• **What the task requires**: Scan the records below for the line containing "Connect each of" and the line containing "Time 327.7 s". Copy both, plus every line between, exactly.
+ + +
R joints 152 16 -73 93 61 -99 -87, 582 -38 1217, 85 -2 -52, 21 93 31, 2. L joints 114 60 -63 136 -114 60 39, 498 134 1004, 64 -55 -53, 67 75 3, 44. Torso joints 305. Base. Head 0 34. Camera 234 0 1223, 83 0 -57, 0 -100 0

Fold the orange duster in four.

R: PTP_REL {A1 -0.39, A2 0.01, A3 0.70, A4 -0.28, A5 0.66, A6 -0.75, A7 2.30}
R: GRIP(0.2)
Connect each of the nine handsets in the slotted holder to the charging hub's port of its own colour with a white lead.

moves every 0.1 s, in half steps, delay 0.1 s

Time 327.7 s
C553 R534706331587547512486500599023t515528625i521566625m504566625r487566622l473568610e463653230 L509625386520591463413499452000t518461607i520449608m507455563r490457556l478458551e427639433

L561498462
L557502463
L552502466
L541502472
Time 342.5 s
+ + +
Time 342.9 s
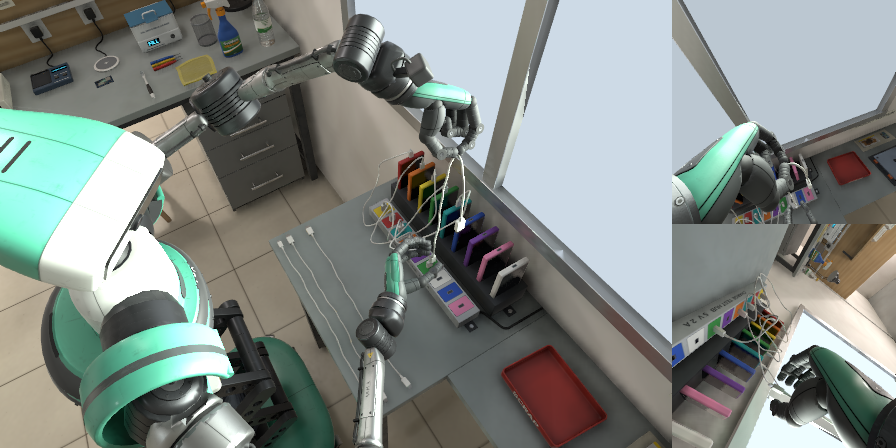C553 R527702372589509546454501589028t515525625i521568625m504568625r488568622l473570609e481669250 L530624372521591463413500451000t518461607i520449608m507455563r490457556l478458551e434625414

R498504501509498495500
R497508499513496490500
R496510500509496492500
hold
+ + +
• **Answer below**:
Connect each of the nine handsets in the slotted holder to the charging hub's port of its own colour with a white lead.

moves every 0.1 s, in half steps, delay 0.1 s

Time 327.7 s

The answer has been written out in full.